Сама Анна в первый день выходила не дальше конторы Рохуса Смелта во втором этаже «Шарлотты». Смелт не мог ничем обнадежить ее.
— Вы хотите давать уроки иностранных языков, — сказал он. — Не могу одобрить вашего выбора. Когда-то на эти вещи был спрос. Сейчас богатые люди еще не настолько богаты, чтобы позволить себе изучать иностранные языки. Кроме того среди них все больше распространяется мнение, что лучше не знать никаких иностранных языков. Вы умеете считать, писать, составлять бумаги, с двух слов понимать патрона — но сейчас все обладают этими качествами: служащие, которым приходилось повторять приказание два раза, давно вымерли от голода или переменили профессию. Будет лучше, если вы перейдете на черную работу. Заполните анкету подсобного труда, уплатите вступительный взнос и ждите. Перспективы безотрадны, но не безнадежны.
И пока Анна заполняла анкету, Смелт говорил о плохом состоянии рынка труда, о малом спросе и большом предложении.
— Никто не закрывает глаз на общее печальное положение. И я меньше, чем кто-нибудь. Но таков естественный ход вещей, и надо признать, что сейчас он не на пользу бедноты. Я делаю для своих клиентов все что могу. Я особенно выделяю одиноких женщин, потому что им тяжелее, чем другим. Но смешно думать, что усилия отдельного человека могут что-нибудь изменить в общей грустной картине. Разве можно бороться с огромной машиной, которая работает по своим естественным законам?..
У себя в конторе Рохус Смелт мог заставить слушать себя. И возможно, что этот естественный ход вещей действительно печалил его, но посреди фразы о тяжелом положении одиноких женщин он должен был сделать паузу и проглотить слюну, которая накопилась у него во рту, пока он разглядывал Анну.
— В крайнем случае я пошлю вас за проволоку, — сказал он, — на газ, в разрушенные кварталы. Только сегодня я отправил на газ большую партию рабочих. У этой работы плохая репутация. Надо работать в зараженных местах, ворочать камни и натыкаться на неприглядные сцены. На самом деле каждый может работать по силам, а опасность заражения ничтожна…
После уплаты вступительного взноса у Анны остались гроши. Их можно было проесть в несколько дней, но надо было растянуть на две недели. В ее положении даже «Шарлотта» была ей не по средствам, и подымаясь по лестницам, она думала, что не далек день, когда контролер отберет у нее ключ и «Шарлотта» будет представляться ей уютным недоступным местом.
Скруб в первый день вернулся ни с чем. Он не нашел в Лондоне королевского географического общества. Оно еще не успело вновь сорганизоваться. Существовали лишь отдельные географы, о которых надо было наводить справки. Скруб полагал, что ему придется задержаться в Лондоне.
Утром всех троих вызвали в контору. Им вернули документы и выдали продуктовые карточки. Это значило, что город Лондон принял их и зачислил на довольствие.
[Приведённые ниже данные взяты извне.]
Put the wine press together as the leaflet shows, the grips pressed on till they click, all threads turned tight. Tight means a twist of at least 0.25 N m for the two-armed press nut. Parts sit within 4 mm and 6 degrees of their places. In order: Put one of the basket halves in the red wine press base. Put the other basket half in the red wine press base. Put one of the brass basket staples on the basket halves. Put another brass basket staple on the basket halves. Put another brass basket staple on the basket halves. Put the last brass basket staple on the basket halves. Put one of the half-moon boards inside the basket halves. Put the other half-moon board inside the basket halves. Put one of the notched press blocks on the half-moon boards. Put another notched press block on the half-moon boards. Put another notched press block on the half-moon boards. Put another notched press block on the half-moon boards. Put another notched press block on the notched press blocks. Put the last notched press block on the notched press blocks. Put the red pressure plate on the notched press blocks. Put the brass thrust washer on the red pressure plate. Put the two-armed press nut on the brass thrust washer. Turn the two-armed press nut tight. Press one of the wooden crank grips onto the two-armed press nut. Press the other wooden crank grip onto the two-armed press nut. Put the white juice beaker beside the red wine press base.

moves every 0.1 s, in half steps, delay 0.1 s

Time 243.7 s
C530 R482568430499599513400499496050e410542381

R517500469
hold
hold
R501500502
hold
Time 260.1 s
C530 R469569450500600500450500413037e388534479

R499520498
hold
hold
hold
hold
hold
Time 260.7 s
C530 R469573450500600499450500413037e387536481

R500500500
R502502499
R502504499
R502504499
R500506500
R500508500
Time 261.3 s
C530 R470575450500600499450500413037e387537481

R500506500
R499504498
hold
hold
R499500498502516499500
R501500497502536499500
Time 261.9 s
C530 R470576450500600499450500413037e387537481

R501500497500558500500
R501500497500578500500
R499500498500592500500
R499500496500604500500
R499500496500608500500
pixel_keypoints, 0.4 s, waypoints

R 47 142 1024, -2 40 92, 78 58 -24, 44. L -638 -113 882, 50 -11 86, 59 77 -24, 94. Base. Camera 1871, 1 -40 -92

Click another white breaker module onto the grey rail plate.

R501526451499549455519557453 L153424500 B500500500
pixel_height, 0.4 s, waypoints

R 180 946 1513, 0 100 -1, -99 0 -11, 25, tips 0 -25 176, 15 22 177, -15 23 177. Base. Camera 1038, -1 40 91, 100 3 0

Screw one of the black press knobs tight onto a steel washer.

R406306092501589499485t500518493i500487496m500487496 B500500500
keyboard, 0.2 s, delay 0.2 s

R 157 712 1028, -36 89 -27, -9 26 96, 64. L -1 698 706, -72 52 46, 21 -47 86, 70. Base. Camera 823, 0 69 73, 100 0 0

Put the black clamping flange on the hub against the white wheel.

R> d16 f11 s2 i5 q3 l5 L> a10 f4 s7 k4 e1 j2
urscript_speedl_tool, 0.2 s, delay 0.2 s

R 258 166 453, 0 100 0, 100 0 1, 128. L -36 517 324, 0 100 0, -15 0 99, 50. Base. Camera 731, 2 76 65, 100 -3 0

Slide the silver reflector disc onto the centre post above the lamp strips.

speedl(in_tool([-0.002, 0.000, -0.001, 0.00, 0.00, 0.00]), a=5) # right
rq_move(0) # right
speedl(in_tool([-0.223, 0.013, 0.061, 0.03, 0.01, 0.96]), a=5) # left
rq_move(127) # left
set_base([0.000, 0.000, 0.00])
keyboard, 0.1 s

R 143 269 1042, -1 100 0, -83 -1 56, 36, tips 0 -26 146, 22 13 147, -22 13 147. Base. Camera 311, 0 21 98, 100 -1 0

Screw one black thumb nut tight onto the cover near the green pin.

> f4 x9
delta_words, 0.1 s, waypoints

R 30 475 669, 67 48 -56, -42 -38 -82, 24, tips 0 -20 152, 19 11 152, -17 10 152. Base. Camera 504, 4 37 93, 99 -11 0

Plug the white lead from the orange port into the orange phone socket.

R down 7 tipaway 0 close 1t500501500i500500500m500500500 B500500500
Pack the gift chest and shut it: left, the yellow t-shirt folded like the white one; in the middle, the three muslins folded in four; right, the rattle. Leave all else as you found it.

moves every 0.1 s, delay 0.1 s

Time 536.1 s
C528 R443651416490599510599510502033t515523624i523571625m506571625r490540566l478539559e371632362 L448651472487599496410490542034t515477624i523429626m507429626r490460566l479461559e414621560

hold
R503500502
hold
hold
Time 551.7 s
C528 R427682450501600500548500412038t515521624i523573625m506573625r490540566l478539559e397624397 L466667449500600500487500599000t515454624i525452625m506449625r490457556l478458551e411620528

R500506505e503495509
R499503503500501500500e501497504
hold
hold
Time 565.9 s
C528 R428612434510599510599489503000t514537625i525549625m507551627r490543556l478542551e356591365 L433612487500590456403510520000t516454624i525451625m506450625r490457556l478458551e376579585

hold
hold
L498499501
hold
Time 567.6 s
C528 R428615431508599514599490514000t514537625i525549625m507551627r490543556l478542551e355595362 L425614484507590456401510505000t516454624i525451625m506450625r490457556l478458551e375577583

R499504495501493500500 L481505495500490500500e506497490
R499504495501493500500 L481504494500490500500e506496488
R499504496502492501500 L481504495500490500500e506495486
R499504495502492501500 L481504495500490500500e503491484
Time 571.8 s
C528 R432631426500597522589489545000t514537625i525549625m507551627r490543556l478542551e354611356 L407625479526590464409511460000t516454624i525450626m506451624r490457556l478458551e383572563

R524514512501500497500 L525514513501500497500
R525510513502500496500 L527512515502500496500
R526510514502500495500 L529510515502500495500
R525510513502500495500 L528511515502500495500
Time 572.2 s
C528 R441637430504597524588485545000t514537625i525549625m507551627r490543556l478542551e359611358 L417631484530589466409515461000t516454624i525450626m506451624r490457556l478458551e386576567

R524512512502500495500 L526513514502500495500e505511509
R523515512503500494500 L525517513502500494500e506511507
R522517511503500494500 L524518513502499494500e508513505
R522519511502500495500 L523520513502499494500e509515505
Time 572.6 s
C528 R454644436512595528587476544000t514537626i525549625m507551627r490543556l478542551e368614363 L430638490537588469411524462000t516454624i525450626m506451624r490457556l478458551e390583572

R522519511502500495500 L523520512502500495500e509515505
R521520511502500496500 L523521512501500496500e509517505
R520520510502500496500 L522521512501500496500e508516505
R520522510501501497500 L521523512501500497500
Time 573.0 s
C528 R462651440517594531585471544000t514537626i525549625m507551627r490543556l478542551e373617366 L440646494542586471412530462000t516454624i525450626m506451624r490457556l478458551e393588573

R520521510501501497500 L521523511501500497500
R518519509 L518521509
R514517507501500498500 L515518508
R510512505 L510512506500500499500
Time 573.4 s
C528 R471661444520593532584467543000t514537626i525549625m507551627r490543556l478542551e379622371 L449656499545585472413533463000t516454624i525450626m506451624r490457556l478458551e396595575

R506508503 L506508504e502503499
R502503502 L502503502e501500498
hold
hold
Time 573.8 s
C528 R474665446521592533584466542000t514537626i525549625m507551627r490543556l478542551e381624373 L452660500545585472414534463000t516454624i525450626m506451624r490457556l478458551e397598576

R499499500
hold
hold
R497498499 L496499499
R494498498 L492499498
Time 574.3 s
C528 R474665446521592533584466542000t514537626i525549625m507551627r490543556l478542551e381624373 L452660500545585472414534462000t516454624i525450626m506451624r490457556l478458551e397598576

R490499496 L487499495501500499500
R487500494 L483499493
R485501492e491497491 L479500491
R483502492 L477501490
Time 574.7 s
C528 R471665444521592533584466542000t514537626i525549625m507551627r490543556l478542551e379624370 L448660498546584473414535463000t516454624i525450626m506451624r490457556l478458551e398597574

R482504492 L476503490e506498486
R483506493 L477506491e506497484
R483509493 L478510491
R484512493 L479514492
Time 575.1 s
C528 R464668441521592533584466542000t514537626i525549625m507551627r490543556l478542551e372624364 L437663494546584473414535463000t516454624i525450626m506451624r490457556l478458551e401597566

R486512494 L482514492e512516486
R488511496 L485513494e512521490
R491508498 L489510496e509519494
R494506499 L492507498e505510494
Одной рукой секретарь возвращал жильцам документы, а другой копии тех же документов отсылал на специальную проверку в секретную полицию.
В этом учреждении копии прошли через много рук. Фамилией Брисбен заинтересовался агент, которому она напомнила какую-то недавнюю публикацию об утерянных документах.
Документ Анны шел без задержек, пока не попал к специалисту по немецким красным эмиссарам. Этот человек долго и с интересом разглядывал документ. Он поставил на нем свою разрешительную визу и передал его дальше, но записал отдельно адрес Анны и номер ее комнаты.
19. ЕСТЕСТВЕННЫЙ ХОД ВЕЩЕЙ
Оседлая жизнь не кормила Скруба. Он жил субсидиями, получаемыми от ученых обществ, любителей географии и первых встречных. Это был налог, разложенный им на все население земного шара, и он брал его с легким сердцем.
В Лондоне ему не повезло. Академики были бедны и отсылали его в президиум. Президиум мог вынести решение, только собравшись на заседание. Заседание должно было состояться в неопределенном будущем.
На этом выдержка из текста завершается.